The Salisbury Plain Study

Key findings

  • Predator control significantly increased the proportion of partridges that breed successfully and the average size of their broods, thus substantially improving the production of young.
  • Partridge breeding stocks were significantly increased following seasons of predator control, despite shooting, which accounted for roughly 25% of autumn density.
  • The experiment showed that common predator species play a key role in limiting production and subsequent breeding density of partridges.

The Salisbury Plain Study investigated the effect of predator control on grey partridgesThe Salisbury Plain Study was a landmark study into the impact of predation on the breeding success and population density of grey partridges, conducted by the Game Conservancy between 1984 and 1990.

Prior to the Salisbury Plain Study, there had been a near-absence of serious studies into the effects of predation on breeding densities and breeding success, leading to a dramatic underestimation of its impact. There was widespread distaste for the damaging impact of Victorian and Edwardian gamekeepers on the status of predatory birds and mammals in Britain, and an eager acceptance of the university teaching that prey numbers determined predator numbers, not vice versa. Those who did concede an impact of predation argued that it affected only the harvestable surplus, not population trends.

However, studies conducted in Sussex during the 1970s suggested that, on farms where predation was not reduced in summer, hen and nest survival was very low. Population models using these data suggested a potentially large influence of predation on population trends. The Salisbury Plain Study was designed to test this experimentally. To make its results unequivocal it involved two study areas and a ‘switchover’ design. Predator control was switched from one area to the other after three years, so that comparisons were possible between the two areas in the same years, and for the same area between years.

Two areas, Milston and Collingbourne, were selected on the Ministry of Defence training area on Salisbury Plain. These were similar in size (around 5km2), featured comparable amounts of farmland and unenclosed downland, and hosted partridge populations of similar size. The sites were separated by 6km. No habitat changes took place during the experiment.

At the beginning of the study, one baseline season (1984) was allowed where the existing partial control of predators on both areas persisted. Then, from 1985 and 1987 inclusive, a gamekeeper was employed to run an intensive spring and summer predator control campaign on the Collingbourne site. Milston was left totally unmanaged. Between 1988 and 1990, the gamekeeper was switched to Milston, leaving Collingbourne to return to a ‘natural’ state. Finally, partridge numbers were monitored in 1991 but there was no predator control on either site; in this year the fates of partridge nesting attempts on both sites were documented using radio-tagged birds.

Table 1: Annual partridge stocks from 1984 to 1990 (bold denotes intensive predator control in effect).

Year Total birds   Number shot
Collingbourne     
1984 213 65
1985 311 116
1986 372 135
1987 318 27
1988 184 47
1989 112 21
1990 128 25
     
Milston    
1984 233 22
1985 200 11
1986 182 16
1987 79 1
1988 189 19
1989 295 35
1990 399 105

 

Foxes were controlled as part of the study, along with corvids and mustelidsThe most important effect was the number of pairs that successfully raised a brood: when predation control began in each area the success rate almost doubled in one case and trebled in the other.
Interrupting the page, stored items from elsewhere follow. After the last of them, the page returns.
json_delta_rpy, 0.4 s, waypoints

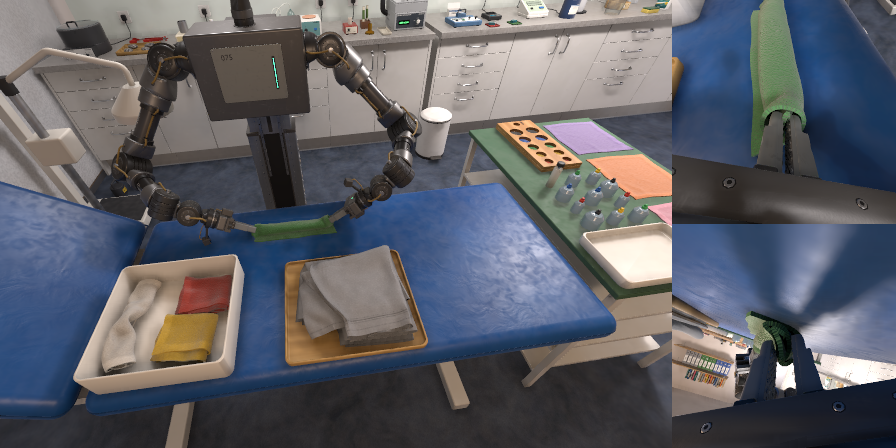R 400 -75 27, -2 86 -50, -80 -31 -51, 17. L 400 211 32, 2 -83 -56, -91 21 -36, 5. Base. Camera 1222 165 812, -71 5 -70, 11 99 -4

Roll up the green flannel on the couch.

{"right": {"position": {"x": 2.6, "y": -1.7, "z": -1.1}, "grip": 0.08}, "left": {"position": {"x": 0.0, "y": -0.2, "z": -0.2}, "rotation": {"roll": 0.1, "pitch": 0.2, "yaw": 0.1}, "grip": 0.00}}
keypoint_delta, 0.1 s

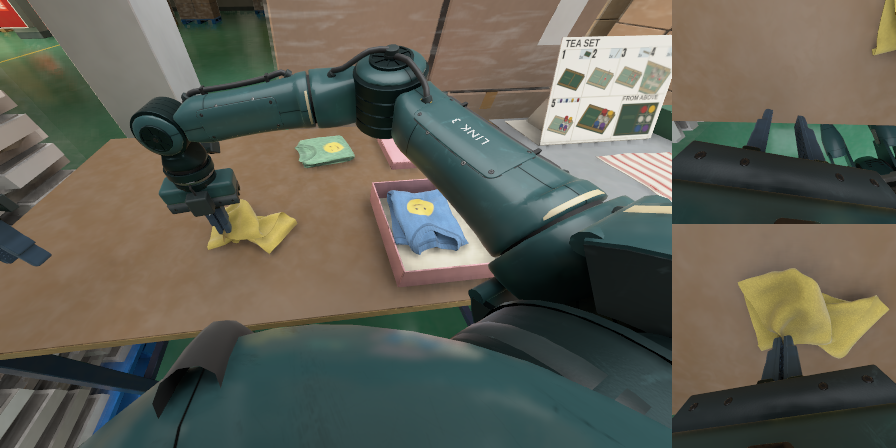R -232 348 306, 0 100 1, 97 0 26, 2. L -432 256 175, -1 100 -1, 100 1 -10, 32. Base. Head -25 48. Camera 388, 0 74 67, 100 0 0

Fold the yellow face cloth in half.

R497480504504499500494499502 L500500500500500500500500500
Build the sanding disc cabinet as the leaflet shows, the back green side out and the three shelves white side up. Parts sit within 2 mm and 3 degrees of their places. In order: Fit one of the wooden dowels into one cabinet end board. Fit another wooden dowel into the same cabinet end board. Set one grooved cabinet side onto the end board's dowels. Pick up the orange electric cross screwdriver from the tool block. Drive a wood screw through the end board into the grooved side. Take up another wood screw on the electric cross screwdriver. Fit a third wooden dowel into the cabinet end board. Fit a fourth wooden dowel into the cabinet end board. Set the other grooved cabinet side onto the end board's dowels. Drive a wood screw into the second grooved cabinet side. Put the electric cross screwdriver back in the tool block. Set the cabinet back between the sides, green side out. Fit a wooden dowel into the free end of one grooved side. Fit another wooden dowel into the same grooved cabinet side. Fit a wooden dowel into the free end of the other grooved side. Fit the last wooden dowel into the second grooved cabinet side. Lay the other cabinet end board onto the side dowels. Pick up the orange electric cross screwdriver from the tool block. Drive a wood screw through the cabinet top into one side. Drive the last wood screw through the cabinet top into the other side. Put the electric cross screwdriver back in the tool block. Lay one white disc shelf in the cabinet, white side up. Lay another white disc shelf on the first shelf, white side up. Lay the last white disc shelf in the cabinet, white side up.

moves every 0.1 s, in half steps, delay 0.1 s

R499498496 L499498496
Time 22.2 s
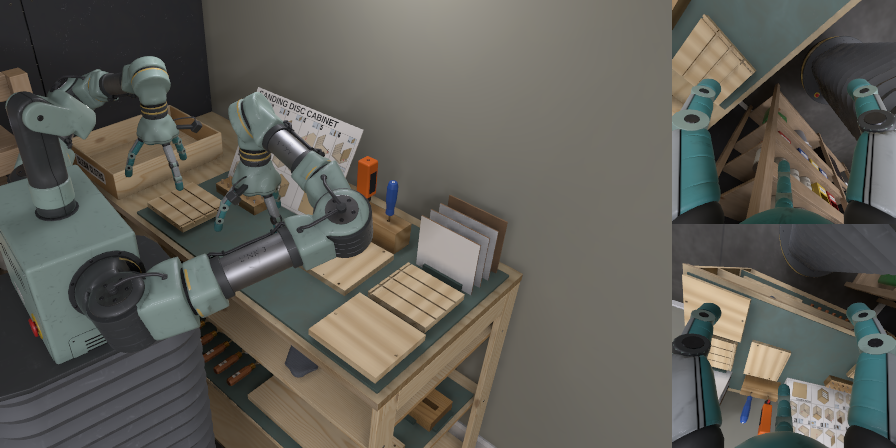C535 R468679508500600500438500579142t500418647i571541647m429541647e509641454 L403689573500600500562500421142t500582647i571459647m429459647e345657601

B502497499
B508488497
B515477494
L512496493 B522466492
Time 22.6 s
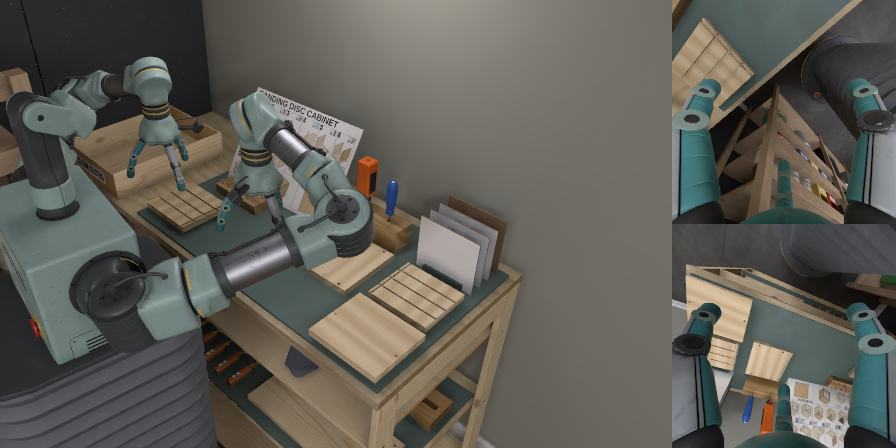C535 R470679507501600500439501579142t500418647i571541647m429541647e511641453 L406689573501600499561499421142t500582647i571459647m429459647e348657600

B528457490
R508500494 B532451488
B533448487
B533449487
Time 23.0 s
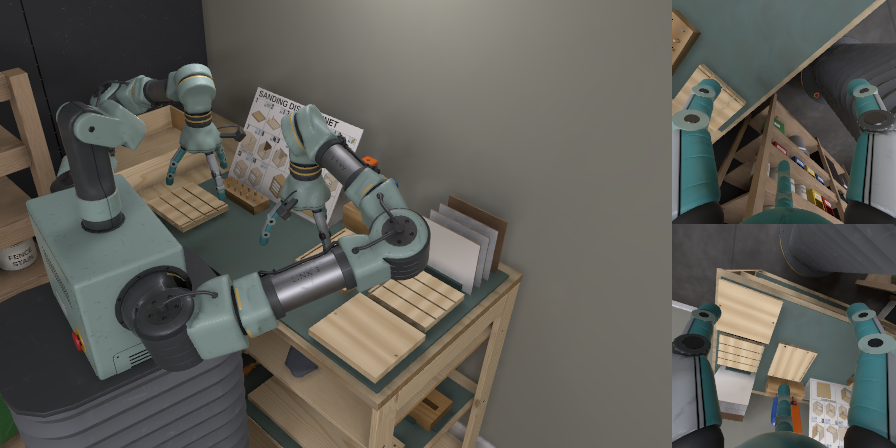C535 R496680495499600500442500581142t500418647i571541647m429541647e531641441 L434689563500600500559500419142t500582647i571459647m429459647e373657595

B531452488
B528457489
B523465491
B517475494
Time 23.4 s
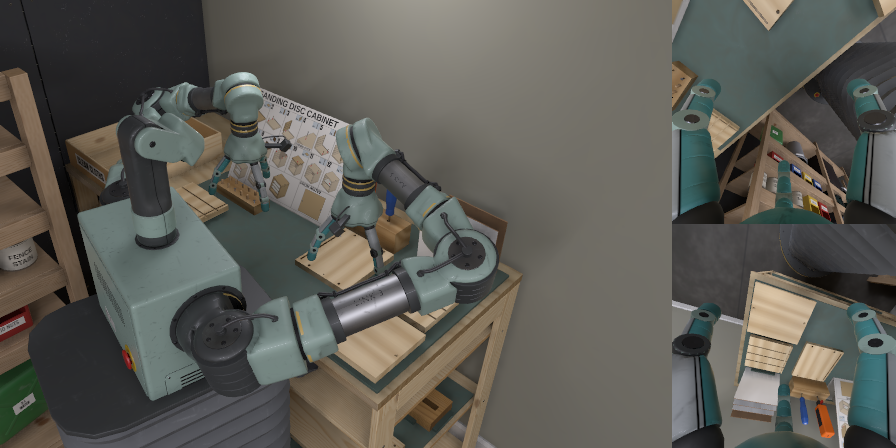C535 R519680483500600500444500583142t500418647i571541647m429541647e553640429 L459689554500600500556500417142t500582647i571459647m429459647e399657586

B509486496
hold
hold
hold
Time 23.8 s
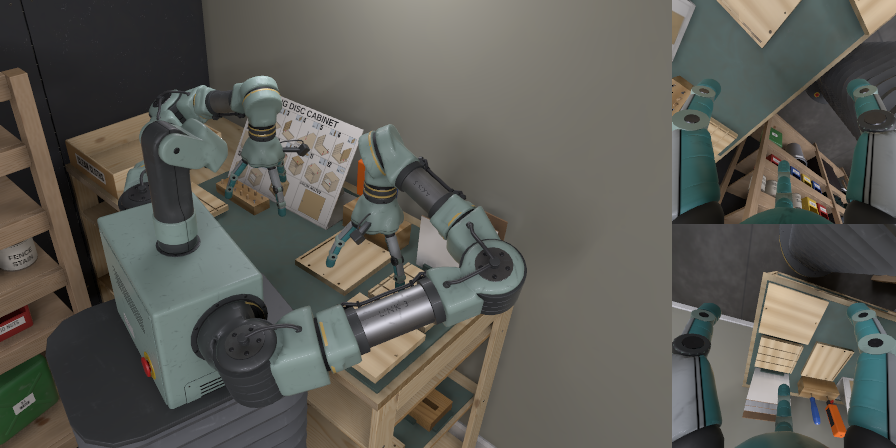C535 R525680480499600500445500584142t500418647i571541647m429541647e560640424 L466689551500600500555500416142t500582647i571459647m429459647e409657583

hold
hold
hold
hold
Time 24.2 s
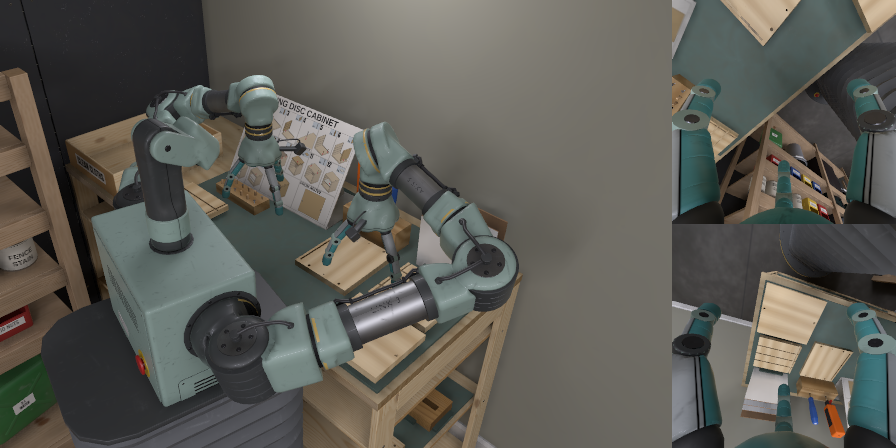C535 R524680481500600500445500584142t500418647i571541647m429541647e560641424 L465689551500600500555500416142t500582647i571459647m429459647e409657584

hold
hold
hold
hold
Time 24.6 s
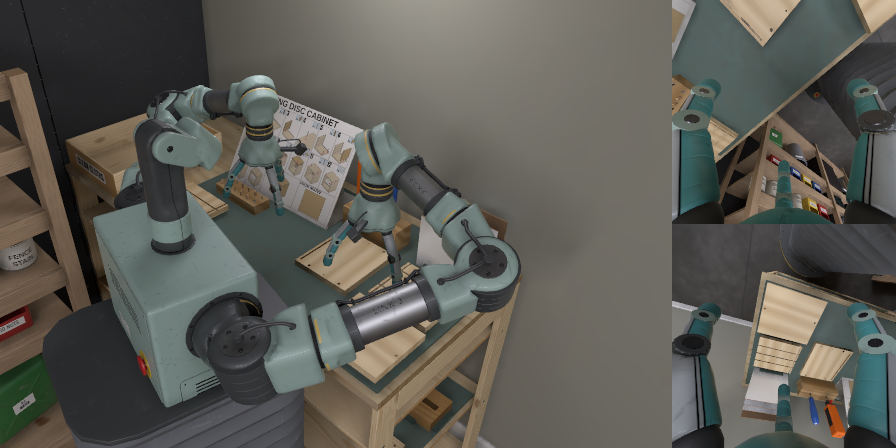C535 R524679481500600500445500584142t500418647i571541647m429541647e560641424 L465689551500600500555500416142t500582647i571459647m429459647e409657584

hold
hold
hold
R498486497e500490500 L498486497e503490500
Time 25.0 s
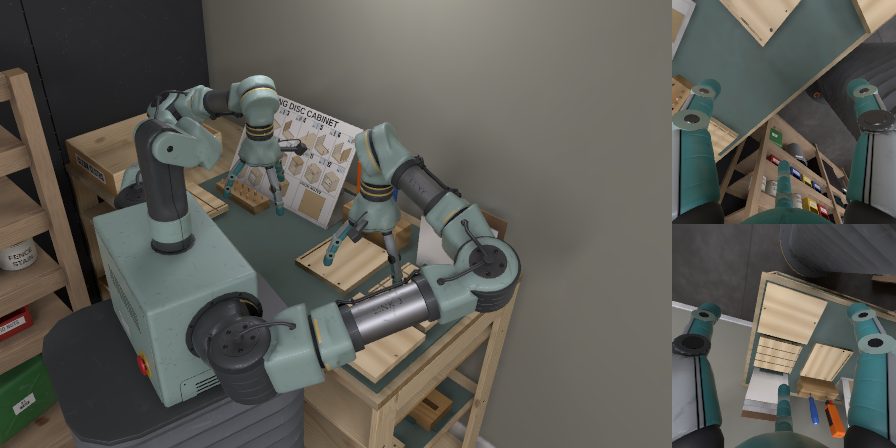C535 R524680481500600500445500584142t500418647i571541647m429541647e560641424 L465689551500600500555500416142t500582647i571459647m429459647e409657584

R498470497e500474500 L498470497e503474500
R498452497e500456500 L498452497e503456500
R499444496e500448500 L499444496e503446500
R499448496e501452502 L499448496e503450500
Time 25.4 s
When predation control ceased at Collingbourne after the switch, breeding success dropped to less than 40% of the previous year. Additionally, average brood size was always larger under predation control, because first clutches, which are generally larger than subsequent attempts in a season, were more likely to be successful. Spring breeding stocks in years following predation control were 36% larger than in those without, while stocks following seasons without predation control fell by an average of 24%, leading to a 2.6-fold difference in breeding density after three years.

The Salisbury Plain Study was a significant piece of research, presenting very strong evidence for the importance of summer predation to grey partridge populations. Additionally, the results were achieved through predator control within the law, demonstrating that permitted techniques for the control of common predator species were effective without resorting to persecution on the scale pursued by Victorian and Edwardian gamekeepers.

The Salisbury Plain Study showed that native predators at ordinary densities were suppressing the density of a native gamebird species, irrespective of shooting interests. Gamekeeping methods were effective to combat this, allowing the partridge population to increase. Although indicative, this study alone does not allow generalisation to other prey species or other landscapes. A later experimental study at Otterburn showed benefits of predator control for red grouse and upland wading birds, and benefits for brown hares have also been shown. The effectiveness of predator control in general to suppress predator numbers must not be taken for granted, either, and that is the subject of current research by the GWCT.